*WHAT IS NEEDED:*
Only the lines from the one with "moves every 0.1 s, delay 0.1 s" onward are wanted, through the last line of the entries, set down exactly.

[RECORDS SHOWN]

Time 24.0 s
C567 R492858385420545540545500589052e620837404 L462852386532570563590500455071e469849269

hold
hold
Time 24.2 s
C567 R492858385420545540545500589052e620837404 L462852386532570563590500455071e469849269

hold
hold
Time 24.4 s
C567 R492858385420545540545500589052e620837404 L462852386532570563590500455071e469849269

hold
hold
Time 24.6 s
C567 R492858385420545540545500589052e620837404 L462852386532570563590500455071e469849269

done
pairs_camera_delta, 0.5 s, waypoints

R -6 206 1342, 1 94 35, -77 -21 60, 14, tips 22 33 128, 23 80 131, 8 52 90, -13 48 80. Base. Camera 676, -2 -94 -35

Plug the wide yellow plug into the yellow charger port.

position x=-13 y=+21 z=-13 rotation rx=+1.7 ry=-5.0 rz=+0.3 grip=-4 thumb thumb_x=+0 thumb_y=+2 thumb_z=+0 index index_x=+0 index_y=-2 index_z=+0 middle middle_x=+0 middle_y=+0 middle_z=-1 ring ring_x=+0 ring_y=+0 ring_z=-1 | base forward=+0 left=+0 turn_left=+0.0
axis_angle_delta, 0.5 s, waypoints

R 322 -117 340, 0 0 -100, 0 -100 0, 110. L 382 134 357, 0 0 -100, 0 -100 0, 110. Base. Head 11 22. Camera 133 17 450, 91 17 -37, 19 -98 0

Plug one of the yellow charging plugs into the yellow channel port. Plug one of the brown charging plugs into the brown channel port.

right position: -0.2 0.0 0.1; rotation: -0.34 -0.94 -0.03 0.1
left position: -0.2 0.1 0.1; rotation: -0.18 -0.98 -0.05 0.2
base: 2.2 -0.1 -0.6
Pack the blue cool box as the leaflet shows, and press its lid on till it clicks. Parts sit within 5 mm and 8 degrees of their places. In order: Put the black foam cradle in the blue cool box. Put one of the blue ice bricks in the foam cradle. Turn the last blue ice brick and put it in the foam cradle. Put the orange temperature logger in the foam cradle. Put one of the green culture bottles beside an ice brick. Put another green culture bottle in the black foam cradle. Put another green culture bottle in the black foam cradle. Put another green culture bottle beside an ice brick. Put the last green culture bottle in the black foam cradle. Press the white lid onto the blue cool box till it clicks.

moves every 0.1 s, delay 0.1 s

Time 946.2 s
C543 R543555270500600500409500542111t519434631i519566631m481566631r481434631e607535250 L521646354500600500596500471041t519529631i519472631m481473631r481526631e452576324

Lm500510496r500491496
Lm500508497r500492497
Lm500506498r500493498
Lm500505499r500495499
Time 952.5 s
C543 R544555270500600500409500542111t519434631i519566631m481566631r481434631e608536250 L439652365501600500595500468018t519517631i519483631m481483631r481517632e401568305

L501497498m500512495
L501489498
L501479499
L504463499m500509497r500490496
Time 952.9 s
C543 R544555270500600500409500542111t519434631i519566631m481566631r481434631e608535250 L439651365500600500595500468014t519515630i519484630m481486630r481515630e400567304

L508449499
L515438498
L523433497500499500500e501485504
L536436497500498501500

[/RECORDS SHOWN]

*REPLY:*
moves every 0.1 s, delay 0.1 s

Time 946.2 s
C543 R543555270500600500409500542111t519434631i519566631m481566631r481434631e607535250 L521646354500600500596500471041t519529631i519472631m481473631r481526631e452576324

Lm500510496r500491496
Lm500508497r500492497
Lm500506498r500493498
Lm500505499r500495499
Time 952.5 s
C543 R544555270500600500409500542111t519434631i519566631m481566631r481434631e608536250 L439652365501600500595500468018t519517631i519483631m481483631r481517632e401568305

L501497498m500512495
L501489498
L501479499
L504463499m500509497r500490496
Time 952.9 s
C543 R544555270500600500409500542111t519434631i519566631m481566631r481434631e608535250 L439651365500600500595500468014t519515630i519484630m481486630r481515630e400567304

L508449499
L515438498
L523433497500499500500e501485504
L536436497500498501500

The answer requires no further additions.